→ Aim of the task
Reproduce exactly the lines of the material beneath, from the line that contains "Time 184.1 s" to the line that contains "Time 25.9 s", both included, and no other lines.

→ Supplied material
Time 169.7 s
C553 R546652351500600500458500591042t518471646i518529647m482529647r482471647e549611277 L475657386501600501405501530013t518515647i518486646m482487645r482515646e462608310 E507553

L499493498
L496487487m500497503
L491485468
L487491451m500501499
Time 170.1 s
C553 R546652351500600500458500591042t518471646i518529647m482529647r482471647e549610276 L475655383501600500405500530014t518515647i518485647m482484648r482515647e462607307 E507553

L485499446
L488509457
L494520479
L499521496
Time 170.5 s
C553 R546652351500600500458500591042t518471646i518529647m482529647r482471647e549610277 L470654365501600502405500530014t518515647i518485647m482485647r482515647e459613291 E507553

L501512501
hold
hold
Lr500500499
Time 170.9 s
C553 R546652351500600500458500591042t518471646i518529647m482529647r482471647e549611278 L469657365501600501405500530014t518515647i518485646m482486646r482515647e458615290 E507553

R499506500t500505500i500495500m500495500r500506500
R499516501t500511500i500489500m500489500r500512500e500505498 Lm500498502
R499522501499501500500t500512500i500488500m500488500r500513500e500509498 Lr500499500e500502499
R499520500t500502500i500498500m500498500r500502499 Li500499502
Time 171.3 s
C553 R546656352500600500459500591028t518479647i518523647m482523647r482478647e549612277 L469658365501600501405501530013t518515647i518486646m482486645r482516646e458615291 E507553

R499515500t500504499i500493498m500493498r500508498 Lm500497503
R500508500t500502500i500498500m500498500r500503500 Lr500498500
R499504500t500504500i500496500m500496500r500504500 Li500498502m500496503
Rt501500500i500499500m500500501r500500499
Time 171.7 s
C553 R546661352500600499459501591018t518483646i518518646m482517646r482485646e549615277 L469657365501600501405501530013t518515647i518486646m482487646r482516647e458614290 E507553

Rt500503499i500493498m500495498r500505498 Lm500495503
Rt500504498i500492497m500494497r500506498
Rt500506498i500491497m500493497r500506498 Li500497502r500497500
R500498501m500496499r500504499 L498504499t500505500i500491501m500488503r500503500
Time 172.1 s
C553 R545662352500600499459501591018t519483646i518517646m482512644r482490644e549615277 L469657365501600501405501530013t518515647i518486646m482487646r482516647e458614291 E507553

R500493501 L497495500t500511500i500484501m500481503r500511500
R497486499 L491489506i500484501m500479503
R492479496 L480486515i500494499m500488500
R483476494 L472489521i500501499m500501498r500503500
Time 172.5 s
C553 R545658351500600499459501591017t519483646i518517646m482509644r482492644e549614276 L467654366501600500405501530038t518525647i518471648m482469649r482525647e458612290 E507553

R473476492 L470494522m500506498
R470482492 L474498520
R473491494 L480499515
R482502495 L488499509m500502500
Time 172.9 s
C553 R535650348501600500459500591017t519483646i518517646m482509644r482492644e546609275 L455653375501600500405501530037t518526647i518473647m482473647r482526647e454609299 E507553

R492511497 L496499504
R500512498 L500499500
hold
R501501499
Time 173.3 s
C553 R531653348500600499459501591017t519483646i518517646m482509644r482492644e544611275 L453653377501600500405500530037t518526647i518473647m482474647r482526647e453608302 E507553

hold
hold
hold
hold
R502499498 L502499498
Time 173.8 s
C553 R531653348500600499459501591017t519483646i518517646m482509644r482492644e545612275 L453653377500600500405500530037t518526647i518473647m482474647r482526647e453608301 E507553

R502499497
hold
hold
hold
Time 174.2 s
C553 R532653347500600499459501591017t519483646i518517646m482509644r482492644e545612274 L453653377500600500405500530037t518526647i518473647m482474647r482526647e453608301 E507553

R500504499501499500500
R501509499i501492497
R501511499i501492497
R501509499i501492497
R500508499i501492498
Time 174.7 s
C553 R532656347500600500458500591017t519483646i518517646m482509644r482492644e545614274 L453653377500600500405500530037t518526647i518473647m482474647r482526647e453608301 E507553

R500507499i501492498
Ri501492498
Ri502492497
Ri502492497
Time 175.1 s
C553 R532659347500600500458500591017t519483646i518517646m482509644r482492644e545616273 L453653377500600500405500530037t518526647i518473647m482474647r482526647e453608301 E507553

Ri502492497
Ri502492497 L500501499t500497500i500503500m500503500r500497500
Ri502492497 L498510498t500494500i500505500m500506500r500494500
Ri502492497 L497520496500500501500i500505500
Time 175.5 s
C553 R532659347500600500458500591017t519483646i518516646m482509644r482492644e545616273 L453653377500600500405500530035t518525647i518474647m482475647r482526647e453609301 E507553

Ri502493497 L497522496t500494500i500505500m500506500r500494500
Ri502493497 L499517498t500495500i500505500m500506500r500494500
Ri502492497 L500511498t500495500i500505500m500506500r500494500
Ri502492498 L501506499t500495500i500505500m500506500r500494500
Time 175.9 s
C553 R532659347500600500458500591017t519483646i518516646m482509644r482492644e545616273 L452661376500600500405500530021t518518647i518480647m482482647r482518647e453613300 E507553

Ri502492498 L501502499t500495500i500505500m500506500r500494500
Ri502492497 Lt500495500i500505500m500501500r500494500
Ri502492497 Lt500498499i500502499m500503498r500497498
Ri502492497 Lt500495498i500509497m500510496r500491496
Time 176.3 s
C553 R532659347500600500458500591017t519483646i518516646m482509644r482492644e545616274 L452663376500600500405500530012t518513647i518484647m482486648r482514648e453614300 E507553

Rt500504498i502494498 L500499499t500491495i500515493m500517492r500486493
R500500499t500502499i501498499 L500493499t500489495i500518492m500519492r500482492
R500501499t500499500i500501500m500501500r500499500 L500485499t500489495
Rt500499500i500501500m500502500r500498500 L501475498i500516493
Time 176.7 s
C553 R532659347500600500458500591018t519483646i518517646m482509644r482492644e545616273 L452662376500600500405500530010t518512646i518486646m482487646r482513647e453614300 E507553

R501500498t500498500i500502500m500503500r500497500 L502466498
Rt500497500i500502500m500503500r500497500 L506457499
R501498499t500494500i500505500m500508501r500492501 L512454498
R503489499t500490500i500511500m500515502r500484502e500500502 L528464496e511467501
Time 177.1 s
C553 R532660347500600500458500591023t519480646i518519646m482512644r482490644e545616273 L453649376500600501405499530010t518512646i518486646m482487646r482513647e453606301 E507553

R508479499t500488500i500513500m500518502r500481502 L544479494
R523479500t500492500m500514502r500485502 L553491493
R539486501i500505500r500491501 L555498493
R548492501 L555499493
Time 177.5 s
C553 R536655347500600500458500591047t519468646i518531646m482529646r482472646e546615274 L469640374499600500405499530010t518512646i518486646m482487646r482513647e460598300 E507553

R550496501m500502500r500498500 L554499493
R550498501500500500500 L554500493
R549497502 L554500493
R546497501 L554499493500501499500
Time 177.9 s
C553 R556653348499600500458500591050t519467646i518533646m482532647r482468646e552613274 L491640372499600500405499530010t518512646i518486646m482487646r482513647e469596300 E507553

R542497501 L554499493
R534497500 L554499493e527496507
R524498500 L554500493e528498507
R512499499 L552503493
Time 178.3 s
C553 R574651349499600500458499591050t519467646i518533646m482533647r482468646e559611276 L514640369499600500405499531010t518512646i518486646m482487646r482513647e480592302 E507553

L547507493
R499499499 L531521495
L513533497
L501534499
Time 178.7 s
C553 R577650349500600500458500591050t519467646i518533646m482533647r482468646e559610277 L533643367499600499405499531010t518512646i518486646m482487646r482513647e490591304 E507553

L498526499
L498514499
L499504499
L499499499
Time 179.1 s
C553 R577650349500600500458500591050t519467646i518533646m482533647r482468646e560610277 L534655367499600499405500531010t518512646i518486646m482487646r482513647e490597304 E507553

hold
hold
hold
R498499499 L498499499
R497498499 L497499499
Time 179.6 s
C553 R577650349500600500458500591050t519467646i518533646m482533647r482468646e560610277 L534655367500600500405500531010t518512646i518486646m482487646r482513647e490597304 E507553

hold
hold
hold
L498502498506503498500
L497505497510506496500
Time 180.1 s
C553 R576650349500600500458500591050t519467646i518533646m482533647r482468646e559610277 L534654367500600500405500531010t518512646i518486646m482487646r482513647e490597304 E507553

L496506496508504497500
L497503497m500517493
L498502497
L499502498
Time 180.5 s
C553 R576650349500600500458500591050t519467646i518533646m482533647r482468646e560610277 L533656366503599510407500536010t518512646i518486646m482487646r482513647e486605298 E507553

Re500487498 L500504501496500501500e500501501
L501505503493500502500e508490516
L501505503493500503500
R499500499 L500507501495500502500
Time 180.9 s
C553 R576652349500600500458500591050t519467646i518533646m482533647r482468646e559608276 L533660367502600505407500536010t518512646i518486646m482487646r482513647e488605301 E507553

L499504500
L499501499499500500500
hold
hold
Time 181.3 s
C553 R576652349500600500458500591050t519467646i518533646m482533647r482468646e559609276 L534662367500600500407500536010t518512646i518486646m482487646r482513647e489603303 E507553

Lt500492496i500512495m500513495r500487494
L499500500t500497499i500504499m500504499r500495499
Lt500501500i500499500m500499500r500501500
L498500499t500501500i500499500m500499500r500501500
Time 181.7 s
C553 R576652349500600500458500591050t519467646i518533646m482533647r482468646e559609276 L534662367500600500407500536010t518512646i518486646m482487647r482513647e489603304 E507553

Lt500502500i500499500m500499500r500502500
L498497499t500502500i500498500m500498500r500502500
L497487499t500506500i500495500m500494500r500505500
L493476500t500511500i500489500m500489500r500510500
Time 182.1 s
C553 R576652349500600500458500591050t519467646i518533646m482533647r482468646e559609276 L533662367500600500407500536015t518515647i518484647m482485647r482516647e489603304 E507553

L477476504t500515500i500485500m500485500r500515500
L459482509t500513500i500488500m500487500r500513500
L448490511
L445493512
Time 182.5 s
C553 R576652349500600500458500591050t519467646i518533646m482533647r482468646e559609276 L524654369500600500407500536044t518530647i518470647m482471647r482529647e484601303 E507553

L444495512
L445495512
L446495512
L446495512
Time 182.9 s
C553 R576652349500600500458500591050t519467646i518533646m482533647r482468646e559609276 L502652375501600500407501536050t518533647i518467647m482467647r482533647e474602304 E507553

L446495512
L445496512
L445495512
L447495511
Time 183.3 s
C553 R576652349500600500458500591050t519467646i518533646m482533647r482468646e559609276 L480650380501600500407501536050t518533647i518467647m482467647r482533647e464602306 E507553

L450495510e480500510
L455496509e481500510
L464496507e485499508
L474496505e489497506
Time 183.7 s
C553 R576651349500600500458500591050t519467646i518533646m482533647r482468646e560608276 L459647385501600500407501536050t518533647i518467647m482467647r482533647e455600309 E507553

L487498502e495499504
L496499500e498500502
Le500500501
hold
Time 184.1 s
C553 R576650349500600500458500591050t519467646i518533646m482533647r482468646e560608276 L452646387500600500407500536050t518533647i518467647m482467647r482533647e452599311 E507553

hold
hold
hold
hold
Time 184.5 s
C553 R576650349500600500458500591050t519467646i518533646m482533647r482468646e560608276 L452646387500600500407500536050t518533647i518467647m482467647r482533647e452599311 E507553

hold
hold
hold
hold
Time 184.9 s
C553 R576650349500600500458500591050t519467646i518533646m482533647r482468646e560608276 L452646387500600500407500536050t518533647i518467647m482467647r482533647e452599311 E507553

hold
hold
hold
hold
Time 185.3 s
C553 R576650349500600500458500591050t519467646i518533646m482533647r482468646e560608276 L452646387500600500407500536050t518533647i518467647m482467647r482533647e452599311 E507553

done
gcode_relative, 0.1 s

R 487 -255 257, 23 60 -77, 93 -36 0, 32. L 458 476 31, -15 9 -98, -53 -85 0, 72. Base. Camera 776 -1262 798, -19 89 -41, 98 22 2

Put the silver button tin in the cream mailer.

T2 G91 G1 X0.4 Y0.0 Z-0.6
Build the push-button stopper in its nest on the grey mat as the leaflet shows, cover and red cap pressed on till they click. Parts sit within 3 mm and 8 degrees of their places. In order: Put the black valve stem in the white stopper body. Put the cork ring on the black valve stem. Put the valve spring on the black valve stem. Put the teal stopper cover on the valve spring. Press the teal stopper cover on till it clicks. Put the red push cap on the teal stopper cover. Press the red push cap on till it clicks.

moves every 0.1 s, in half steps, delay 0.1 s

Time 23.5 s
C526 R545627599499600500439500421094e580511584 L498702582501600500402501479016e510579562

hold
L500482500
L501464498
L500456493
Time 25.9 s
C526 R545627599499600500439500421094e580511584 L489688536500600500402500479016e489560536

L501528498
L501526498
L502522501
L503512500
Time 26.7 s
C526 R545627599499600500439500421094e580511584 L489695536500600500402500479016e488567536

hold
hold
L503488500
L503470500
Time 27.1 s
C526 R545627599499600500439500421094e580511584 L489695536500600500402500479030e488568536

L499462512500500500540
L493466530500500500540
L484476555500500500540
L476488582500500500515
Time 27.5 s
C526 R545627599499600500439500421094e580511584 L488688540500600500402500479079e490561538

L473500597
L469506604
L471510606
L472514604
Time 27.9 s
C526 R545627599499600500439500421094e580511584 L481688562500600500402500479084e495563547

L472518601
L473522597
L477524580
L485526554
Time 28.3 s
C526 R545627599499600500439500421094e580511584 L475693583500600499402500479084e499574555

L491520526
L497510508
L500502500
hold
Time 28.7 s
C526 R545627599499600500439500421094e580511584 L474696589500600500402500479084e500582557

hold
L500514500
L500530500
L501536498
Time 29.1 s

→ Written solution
Time 184.1 s
C553 R576650349500600500458500591050t519467646i518533646m482533647r482468646e560608276 L452646387500600500407500536050t518533647i518467647m482467647r482533647e452599311 E507553

hold
hold
hold
hold
Time 184.5 s
C553 R576650349500600500458500591050t519467646i518533646m482533647r482468646e560608276 L452646387500600500407500536050t518533647i518467647m482467647r482533647e452599311 E507553

hold
hold
hold
hold
Time 184.9 s
C553 R576650349500600500458500591050t519467646i518533646m482533647r482468646e560608276 L452646387500600500407500536050t518533647i518467647m482467647r482533647e452599311 E507553

hold
hold
hold
hold
Time 185.3 s
C553 R576650349500600500458500591050t519467646i518533646m482533647r482468646e560608276 L452646387500600500407500536050t518533647i518467647m482467647r482533647e452599311 E507553

done
gcode_relative, 0.1 s

R 487 -255 257, 23 60 -77, 93 -36 0, 32. L 458 476 31, -15 9 -98, -53 -85 0, 72. Base. Camera 776 -1262 798, -19 89 -41, 98 22 2

Put the silver button tin in the cream mailer.

T2 G91 G1 X0.4 Y0.0 Z-0.6
Build the push-button stopper in its nest on the grey mat as the leaflet shows, cover and red cap pressed on till they click. Parts sit within 3 mm and 8 degrees of their places. In order: Put the black valve stem in the white stopper body. Put the cork ring on the black valve stem. Put the valve spring on the black valve stem. Put the teal stopper cover on the valve spring. Press the teal stopper cover on till it clicks. Put the red push cap on the teal stopper cover. Press the red push cap on till it clicks.

moves every 0.1 s, in half steps, delay 0.1 s

Time 23.5 s
C526 R545627599499600500439500421094e580511584 L498702582501600500402501479016e510579562

hold
L500482500
L501464498
L500456493
Time 25.9 s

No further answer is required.